Accomplishment of goal
Once completed, AnduinTM will allow researchers to navigate through digital pages of The Lord of the Rings by Shelfmark, Book-Chapter, Node, Draft, Main Current, and Passages. Of all the navigation options, Passages is most remarkable. Passages allows a user to begin with a familiar LOTR phrase, such as, “All that is gold does not glitter, not all those who wander are lost,” and look back through the related galleys, typescripts, and holographs (hand-written), to the first time that phrase appeared in the work.
AnduinTM user interface with sample image and metadata.
Exhibition and availability of AnduinTM to Tolkien scholars
Tolkien scholars and visitors to Marquette University’s Raynor Memorial Libraries Archives were allowed to use the alpha version of AnduinTM for the first time beginning August 19, 2022, the opening day of the J.R.R. Tolkien: the Art of the Manuscript exhibition,2 a collaboration between the libraries and the Haggerty Museum of Art. The exhibition considered Tolkien’s work in terms of both the materials that Tolkien studied as a medieval philologist and the manuscripts that he created while developing his collected writings on Middle-earth. Founded on Marquette’s J.R.R. Tolkien Collection, the exhibition also included items borrowed from other repositories, including a significant number of Tolkien manuscripts and artwork from the Bodleian Libraries at the University of Oxford. Many of the 147 items in the exhibition had not previously been exhibited or published. J.R.R. Tolkien: The Art of the Manuscript ran from August 19 to December 23, 2022.
Other works for the exhibition
While many organizations, scholars, and staff combined efforts to prepare the artifacts for the exhibition itself, some additional work was required to create a large touchscreen kiosk exhibiting twelve well-known passages from The Lord of the Rings. Like the navigational method employed for AnduinTM, the kiosk provided navigation from a popular phrase back through related galleys, typescripts, and holographs, to the first time that phrase appeared in the work.

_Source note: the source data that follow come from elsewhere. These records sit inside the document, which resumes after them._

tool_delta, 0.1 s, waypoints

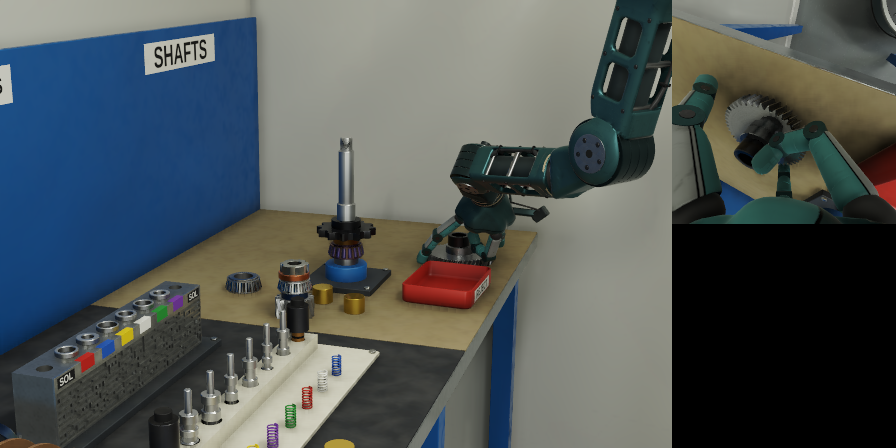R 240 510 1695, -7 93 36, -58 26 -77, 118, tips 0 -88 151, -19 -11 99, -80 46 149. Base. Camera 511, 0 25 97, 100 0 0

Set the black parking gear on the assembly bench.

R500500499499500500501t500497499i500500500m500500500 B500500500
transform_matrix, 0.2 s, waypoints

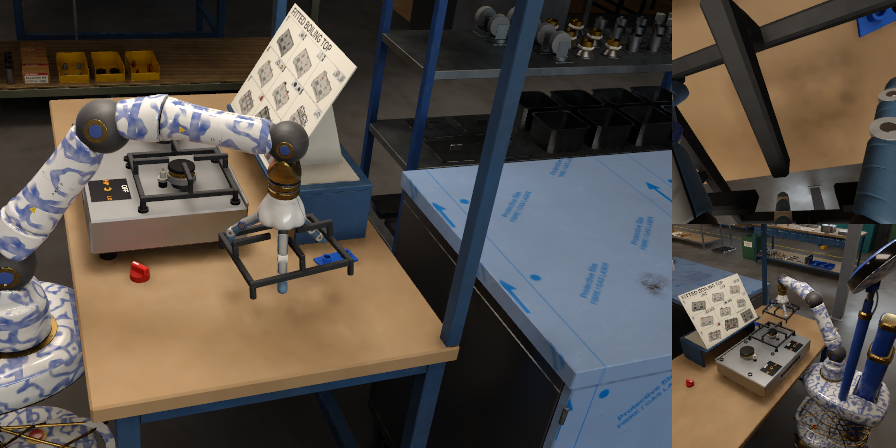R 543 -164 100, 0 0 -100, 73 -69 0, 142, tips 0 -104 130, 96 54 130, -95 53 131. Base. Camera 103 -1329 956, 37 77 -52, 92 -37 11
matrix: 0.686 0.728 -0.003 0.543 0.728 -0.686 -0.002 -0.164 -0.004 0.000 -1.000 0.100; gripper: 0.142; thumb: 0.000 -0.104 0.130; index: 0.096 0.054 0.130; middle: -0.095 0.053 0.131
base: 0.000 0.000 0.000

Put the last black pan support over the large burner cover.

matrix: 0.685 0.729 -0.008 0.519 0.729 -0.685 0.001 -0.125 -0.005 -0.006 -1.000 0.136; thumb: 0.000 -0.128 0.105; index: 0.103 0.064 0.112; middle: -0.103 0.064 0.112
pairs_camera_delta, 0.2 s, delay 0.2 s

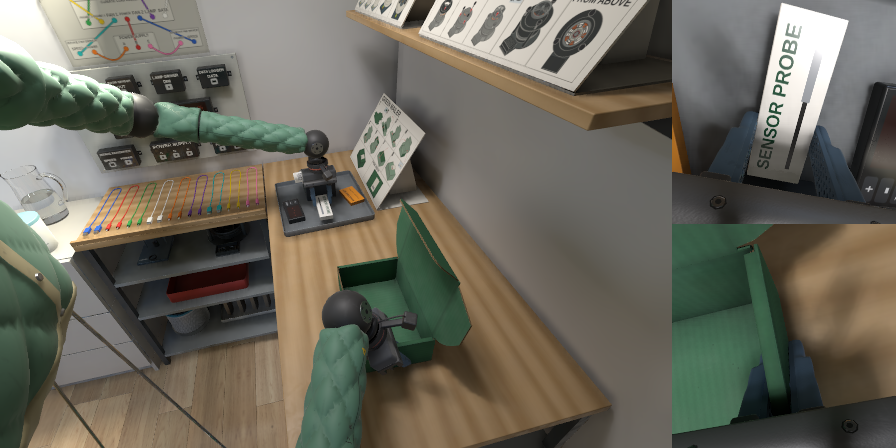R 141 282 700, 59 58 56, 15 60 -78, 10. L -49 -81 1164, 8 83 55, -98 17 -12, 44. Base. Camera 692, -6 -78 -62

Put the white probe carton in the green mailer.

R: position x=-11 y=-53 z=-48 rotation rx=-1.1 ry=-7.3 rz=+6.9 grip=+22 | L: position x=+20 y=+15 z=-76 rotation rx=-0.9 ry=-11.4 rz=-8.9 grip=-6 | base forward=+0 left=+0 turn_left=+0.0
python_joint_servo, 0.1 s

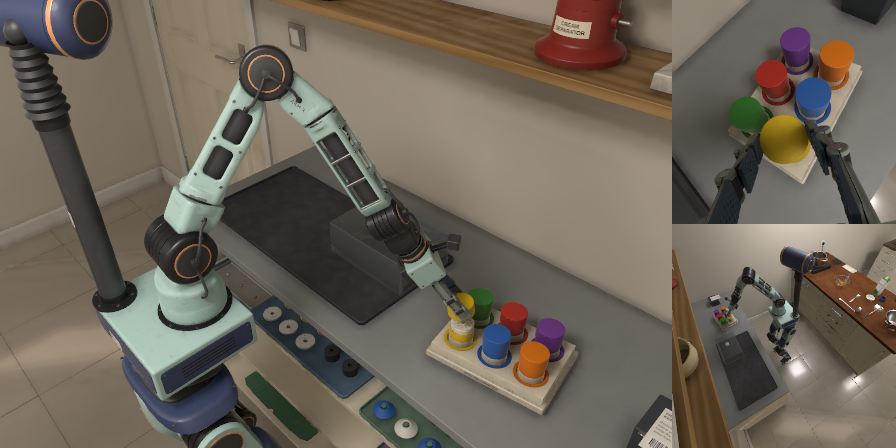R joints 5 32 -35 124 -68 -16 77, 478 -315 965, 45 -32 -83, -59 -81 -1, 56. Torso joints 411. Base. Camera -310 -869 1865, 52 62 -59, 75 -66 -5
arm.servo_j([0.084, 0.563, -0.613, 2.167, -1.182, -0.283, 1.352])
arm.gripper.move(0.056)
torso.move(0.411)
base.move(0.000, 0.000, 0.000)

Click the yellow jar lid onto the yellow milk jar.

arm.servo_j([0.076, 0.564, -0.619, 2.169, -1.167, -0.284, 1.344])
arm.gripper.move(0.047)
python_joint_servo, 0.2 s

Full version of exhibition kiosk designed for a large touchscreen.
To prevent crowding in front of the single kiosk, we also created a mobile version of the exhibition kiosk designed for use with iPads which was designed better usability on a smaller screen.
Mobile version of exhibition kiosk designed for use on iPads.
Conclusion
Participation in an extraordinary event like the development of AnduinTM and preparations for the J.R.R. Tolkien: The Art of the Manuscript exhibition gave those involved the opportunity to bring together a world-class collection of Tolkien artifacts and demonstrate how technology can provide new perspectives on the creation of great works of literature. Many scholars and Tolkien enthusiasts who have come to Milwaukee to enjoy the exhibition have stopped by the Raynor Memorial Library Archives to use AnduinTM (which includes images of the drafts). Many have provided insights on the new way of navigating through the massive Tolkien corpus. Their insights, largely positive, have provided valuable feedback for future improvements to AnduinTM and assurance that the development of the system is on the right path.
Note
- Anduin is a trademark owned by Middle-earth Enterprises, LLC and is used under license by Marquette University.